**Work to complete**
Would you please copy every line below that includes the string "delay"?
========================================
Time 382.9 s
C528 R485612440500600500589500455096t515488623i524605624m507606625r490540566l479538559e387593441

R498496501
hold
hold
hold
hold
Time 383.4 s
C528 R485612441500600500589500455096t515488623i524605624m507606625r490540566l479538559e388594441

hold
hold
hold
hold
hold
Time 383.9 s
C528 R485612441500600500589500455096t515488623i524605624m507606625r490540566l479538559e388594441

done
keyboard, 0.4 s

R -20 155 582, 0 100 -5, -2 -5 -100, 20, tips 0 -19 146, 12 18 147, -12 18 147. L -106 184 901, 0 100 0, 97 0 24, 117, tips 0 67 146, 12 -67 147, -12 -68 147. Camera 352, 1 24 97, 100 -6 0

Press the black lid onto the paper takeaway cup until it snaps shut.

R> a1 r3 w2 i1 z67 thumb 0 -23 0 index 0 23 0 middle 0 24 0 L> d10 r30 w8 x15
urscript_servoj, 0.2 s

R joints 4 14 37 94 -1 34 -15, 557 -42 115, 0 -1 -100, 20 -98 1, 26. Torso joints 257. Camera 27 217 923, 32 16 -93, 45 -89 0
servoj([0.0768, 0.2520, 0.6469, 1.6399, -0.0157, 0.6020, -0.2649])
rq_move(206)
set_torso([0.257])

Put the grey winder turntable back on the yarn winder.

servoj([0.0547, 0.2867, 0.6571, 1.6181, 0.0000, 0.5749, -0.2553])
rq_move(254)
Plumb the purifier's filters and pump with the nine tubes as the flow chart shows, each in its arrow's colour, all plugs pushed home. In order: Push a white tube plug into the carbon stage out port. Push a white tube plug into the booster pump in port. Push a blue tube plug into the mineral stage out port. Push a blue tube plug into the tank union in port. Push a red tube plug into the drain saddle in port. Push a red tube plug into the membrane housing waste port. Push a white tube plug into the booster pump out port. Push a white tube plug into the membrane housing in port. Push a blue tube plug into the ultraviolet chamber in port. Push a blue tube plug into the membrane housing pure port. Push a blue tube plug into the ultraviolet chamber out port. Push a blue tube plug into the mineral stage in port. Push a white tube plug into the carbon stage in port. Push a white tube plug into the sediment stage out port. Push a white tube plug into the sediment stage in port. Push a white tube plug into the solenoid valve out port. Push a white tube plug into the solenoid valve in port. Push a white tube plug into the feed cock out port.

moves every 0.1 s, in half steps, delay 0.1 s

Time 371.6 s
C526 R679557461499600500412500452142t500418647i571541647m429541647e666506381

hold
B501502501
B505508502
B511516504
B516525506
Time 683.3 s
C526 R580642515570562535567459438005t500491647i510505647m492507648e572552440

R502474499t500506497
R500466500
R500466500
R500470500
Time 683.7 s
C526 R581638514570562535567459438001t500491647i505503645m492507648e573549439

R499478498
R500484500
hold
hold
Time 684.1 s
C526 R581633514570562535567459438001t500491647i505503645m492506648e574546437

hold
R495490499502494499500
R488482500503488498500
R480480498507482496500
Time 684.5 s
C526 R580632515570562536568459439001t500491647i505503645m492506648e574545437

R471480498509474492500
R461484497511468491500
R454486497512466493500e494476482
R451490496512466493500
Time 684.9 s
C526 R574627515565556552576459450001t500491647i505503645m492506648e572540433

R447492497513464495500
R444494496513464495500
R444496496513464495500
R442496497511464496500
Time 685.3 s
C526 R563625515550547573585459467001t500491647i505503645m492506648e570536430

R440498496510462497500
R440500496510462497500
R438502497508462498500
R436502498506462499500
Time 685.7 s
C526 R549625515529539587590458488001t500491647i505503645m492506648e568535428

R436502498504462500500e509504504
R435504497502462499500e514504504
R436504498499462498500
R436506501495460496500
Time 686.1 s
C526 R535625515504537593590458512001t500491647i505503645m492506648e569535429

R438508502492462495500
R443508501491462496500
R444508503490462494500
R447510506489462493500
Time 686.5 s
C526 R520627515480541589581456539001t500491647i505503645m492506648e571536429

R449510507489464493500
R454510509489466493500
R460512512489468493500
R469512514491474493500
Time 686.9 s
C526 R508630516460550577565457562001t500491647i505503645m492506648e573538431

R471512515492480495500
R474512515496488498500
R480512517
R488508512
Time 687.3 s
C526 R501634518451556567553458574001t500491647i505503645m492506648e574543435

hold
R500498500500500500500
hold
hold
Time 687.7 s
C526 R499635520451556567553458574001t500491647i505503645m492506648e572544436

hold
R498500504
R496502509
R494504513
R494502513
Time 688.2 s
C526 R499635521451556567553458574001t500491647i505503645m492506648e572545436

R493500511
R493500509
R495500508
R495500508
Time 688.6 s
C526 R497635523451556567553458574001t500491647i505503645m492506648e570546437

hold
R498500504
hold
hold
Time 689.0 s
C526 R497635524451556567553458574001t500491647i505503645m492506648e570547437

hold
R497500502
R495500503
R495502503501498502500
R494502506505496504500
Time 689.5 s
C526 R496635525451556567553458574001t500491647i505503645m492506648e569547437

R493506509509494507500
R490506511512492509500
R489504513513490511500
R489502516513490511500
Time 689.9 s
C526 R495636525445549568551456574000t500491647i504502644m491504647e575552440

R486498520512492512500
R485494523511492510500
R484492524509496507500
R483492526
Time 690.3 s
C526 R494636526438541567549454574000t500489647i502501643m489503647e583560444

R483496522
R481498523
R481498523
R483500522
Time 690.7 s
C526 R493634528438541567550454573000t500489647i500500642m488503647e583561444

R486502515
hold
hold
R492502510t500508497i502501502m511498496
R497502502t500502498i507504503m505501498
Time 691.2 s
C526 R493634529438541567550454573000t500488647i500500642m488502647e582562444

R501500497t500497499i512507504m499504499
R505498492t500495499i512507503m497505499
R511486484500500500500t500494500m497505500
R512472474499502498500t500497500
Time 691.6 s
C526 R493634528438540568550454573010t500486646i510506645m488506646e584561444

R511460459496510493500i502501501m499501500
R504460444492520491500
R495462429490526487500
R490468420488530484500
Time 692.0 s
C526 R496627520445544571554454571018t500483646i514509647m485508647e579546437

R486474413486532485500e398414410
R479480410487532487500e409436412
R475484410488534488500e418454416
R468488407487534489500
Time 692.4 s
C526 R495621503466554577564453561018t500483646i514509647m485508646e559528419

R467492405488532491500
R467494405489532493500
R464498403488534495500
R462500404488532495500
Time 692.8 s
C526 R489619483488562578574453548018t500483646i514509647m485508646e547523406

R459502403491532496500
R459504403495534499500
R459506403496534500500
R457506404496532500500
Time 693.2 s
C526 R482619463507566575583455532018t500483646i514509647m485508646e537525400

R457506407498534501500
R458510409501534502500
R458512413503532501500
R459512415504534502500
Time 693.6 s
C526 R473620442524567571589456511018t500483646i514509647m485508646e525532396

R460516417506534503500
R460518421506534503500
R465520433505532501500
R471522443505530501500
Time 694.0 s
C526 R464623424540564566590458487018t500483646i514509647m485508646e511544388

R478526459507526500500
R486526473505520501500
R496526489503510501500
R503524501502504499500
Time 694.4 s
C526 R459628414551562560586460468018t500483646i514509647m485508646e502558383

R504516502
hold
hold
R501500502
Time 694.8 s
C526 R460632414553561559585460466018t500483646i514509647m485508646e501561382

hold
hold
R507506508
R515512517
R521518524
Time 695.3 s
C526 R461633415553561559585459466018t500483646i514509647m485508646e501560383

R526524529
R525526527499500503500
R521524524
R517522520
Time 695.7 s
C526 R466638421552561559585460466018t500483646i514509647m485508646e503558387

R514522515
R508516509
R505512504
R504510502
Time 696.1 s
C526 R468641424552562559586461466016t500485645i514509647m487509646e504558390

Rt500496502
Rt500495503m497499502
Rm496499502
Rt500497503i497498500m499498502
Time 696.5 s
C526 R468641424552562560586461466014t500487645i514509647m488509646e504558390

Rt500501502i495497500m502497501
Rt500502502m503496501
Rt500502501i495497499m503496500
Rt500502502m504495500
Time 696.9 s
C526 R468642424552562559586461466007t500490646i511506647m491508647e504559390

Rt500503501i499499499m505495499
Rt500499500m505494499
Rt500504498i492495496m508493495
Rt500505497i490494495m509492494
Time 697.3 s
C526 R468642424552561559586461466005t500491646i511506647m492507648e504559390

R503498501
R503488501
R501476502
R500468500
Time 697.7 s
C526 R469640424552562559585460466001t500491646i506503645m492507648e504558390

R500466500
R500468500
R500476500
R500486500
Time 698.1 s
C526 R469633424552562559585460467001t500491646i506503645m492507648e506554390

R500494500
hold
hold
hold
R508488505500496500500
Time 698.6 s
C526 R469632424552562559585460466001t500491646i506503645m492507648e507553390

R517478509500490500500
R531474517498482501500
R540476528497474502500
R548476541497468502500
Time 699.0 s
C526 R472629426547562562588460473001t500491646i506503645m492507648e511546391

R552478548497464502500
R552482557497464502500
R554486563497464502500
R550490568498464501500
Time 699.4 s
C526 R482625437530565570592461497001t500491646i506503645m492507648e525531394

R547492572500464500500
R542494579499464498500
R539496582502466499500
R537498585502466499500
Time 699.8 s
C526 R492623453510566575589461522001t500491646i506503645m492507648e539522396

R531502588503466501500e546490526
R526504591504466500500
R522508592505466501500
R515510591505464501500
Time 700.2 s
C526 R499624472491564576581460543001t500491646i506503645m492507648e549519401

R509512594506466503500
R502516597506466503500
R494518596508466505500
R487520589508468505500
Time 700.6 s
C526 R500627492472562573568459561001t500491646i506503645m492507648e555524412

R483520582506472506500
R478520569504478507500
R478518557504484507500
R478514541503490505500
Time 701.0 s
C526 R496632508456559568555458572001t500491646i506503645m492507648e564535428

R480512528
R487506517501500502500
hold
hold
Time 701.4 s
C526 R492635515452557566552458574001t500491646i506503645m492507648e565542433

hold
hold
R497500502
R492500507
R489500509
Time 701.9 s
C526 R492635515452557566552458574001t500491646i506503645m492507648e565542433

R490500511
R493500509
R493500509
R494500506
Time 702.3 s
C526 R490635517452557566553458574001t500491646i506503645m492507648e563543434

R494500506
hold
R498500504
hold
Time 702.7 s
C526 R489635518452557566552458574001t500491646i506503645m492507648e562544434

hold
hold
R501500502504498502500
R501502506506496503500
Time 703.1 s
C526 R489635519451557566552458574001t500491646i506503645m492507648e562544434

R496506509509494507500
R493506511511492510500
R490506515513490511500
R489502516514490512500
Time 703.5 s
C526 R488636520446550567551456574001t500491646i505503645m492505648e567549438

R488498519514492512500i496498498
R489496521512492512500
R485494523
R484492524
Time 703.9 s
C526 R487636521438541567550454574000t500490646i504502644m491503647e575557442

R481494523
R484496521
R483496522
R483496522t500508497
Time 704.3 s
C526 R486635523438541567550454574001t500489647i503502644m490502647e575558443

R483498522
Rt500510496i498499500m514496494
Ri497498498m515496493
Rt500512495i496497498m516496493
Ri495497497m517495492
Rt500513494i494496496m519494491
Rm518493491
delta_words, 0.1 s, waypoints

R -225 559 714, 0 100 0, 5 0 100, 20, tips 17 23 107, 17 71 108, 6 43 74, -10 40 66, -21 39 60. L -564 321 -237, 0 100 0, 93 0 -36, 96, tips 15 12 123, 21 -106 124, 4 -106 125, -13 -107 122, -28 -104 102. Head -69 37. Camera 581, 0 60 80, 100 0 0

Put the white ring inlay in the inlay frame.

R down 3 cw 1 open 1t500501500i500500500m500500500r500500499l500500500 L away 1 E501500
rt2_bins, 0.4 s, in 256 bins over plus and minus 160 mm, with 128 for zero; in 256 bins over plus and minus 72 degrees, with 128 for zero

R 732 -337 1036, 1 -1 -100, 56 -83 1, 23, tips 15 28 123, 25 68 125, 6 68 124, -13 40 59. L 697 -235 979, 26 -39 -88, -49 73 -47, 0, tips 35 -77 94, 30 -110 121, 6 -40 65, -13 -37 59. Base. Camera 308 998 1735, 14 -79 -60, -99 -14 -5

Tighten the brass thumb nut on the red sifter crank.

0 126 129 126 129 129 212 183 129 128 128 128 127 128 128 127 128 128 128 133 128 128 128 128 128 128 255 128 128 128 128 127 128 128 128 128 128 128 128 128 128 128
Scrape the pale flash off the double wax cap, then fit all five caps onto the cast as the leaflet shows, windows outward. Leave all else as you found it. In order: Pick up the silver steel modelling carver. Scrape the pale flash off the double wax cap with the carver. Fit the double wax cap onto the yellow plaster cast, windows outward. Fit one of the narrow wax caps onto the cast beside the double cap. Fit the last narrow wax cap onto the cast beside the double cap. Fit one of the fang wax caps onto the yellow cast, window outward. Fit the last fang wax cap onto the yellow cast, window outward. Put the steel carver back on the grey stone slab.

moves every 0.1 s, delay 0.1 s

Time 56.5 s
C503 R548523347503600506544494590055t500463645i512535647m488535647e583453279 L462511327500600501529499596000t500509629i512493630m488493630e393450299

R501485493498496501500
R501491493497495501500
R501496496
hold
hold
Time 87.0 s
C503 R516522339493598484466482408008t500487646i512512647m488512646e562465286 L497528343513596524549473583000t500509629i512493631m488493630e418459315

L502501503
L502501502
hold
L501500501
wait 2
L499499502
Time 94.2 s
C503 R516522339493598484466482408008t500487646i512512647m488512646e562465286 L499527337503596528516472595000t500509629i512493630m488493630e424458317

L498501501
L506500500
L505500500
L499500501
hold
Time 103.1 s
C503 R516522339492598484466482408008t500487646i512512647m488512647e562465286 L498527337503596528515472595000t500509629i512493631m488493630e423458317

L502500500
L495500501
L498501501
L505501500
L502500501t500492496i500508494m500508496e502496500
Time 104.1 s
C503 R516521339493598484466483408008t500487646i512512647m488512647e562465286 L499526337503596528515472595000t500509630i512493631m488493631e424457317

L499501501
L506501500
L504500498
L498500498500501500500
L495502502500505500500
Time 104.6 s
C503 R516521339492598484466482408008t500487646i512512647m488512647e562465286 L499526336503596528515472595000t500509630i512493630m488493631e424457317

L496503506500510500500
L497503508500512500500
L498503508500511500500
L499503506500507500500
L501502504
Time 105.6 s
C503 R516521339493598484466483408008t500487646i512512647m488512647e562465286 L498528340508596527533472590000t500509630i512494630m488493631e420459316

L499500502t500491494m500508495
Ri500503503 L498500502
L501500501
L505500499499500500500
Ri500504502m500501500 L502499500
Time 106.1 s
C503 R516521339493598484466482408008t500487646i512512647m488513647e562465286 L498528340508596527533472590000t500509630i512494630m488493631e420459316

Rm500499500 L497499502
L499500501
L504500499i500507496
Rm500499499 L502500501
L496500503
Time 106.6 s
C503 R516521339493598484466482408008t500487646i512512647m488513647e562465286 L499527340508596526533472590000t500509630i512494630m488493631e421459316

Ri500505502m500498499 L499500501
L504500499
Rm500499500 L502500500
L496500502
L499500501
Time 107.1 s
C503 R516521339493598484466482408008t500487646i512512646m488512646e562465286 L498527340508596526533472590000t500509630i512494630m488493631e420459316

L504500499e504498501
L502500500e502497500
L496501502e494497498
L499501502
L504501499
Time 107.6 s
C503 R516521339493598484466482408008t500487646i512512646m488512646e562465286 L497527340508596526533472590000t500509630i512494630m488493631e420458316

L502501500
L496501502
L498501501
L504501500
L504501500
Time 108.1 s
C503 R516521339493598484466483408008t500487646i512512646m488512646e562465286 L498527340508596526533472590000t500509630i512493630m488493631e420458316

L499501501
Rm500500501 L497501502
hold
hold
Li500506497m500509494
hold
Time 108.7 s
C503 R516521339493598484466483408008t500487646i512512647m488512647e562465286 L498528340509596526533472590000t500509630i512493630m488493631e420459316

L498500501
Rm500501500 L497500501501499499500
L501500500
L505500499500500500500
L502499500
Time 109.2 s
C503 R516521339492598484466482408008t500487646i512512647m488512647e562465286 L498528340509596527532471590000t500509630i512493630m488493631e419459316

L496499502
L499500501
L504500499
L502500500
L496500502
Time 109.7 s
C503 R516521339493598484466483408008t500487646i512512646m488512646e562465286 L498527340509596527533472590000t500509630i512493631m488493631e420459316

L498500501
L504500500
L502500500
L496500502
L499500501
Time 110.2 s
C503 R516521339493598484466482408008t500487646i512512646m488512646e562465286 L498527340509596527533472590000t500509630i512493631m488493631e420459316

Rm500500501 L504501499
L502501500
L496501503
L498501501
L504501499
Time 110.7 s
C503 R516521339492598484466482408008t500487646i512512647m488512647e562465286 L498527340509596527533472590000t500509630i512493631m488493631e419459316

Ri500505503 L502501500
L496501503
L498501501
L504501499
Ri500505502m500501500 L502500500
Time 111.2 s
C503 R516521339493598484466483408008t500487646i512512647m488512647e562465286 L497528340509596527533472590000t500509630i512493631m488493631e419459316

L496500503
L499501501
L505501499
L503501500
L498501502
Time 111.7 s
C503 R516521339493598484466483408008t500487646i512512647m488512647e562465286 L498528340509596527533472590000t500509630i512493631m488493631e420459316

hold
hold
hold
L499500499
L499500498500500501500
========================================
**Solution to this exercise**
moves every 0.1 s, in half steps, delay 0.1 s
moves every 0.1 s, delay 0.1 s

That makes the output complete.